Configurations of First Lens Array, Second Lens Array, and Superimposing Lens

The first lens array 51 has a configuration in which a plurality of first lenses 511, each of which is a lenslet, are arranged in a matrix in a plane orthogonal to the optical axis, and the plurality of first lenses 511 divide the illumination light WL incident thereon into a plurality of sub-light fluxes. The lens surface of the first lens array 51 (imaginary surface formed of valleys located between the plurality of first lenses 511 and connected to each other) is conjugate with the modulation area 341 of each of the light modulator 34 via the optical parts. Therefore, the shape of each of the first lenses 511 is similar to the shape of the modulation area 341, and each of the first lenses 511 is formed in a rectangular shape having an aspect ratio representing a horizontally elongated shape in the present embodiment, as in the case of the modulation area 341.
The second lens array 52 has a configuration in which a plurality of second lenses 521, each of which is a lenslet, are arranged in a matrix in a plane orthogonal to the optical axis, as in the case of the first lens array 51, and each of the second lenses 521 is related to the corresponding first lens 511 in the 1:1 relationship.
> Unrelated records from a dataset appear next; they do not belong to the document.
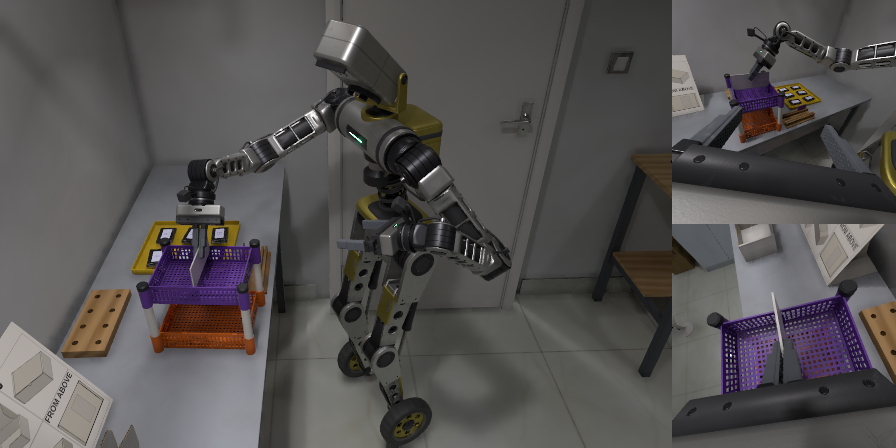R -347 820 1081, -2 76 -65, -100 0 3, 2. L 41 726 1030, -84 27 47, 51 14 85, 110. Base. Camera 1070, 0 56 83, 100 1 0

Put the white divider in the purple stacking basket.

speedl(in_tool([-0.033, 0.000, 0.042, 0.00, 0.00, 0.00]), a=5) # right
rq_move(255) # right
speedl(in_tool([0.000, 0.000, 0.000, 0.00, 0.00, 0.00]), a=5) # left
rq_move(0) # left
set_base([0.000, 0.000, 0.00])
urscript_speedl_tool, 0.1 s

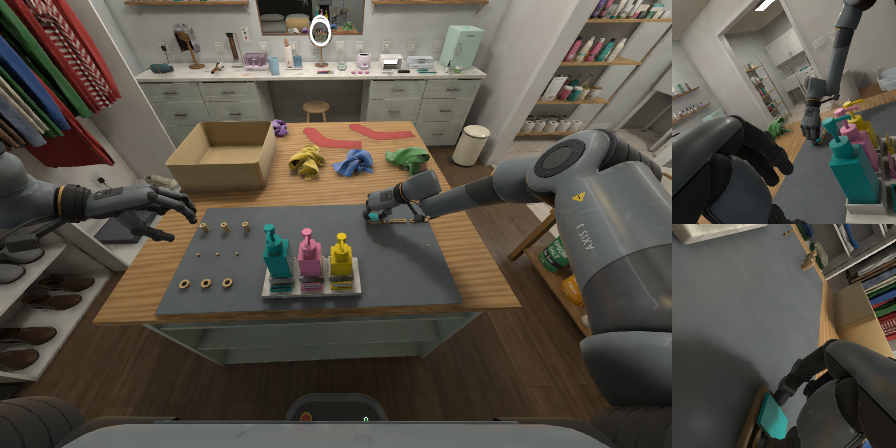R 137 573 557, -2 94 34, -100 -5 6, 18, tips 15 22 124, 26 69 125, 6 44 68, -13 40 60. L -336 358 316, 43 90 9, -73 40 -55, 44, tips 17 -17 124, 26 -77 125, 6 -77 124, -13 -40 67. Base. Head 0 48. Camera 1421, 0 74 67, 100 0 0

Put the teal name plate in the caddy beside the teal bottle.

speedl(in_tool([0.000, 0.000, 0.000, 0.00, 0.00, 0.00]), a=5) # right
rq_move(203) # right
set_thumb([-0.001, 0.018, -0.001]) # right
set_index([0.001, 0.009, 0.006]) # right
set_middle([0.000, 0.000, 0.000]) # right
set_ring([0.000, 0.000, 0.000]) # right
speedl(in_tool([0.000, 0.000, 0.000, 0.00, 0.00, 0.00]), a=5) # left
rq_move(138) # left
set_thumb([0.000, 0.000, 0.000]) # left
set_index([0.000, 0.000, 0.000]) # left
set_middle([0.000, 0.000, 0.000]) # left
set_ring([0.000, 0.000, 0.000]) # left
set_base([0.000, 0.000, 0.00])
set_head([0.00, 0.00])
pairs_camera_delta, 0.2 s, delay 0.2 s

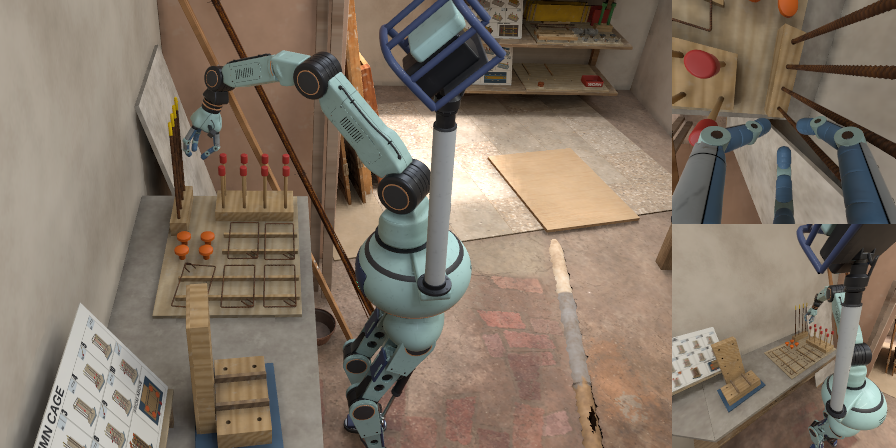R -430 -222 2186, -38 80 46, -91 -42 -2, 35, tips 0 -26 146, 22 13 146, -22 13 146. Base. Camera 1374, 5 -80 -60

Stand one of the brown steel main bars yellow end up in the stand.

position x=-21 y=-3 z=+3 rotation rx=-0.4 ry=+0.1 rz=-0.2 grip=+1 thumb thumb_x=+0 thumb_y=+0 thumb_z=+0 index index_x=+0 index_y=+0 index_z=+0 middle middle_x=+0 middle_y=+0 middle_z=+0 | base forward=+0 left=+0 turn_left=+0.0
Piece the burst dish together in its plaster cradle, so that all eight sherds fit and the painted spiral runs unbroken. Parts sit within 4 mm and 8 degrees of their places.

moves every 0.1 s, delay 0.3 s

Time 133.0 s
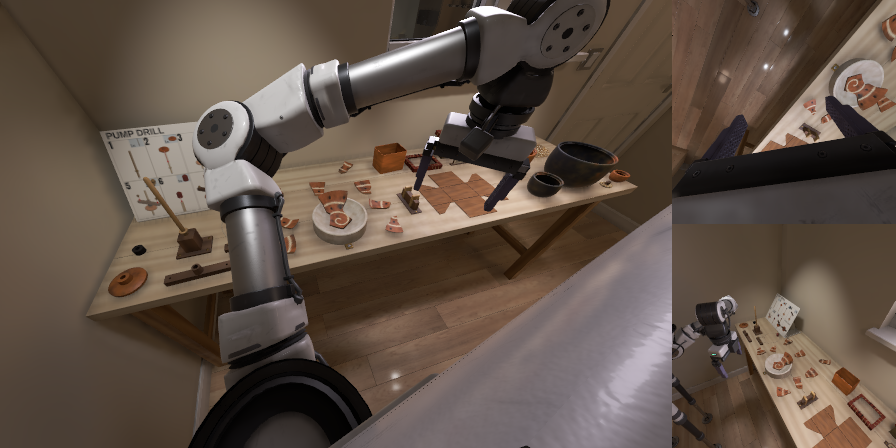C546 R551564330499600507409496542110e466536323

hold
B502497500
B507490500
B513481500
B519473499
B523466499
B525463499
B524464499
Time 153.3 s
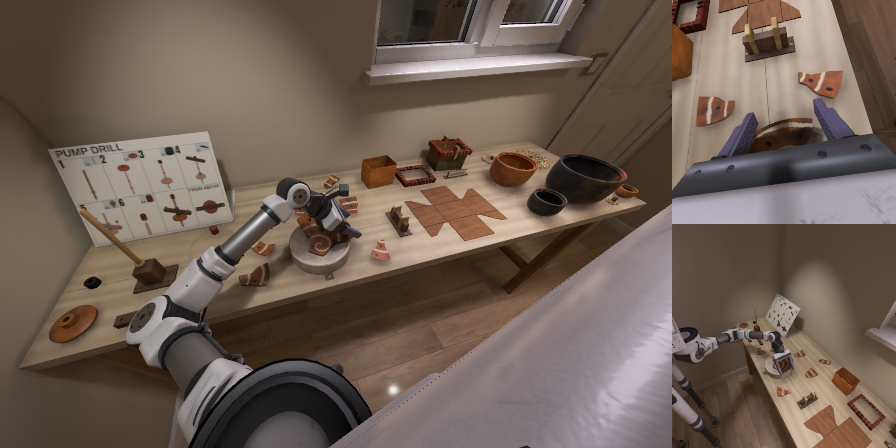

That is, on a second lens 521 is incident a sub-light flux having exited out of the corresponding first lens 511. The second lenses 521 along with the superimposing lens 54 superimpose the plurality of divided sub-light fluxes from the first lenses 511 on one another in the modulation area 341 of each of the light modulators 34. The shape of each of the second lenses 521 is similar to the shape of the corresponding first lens 511.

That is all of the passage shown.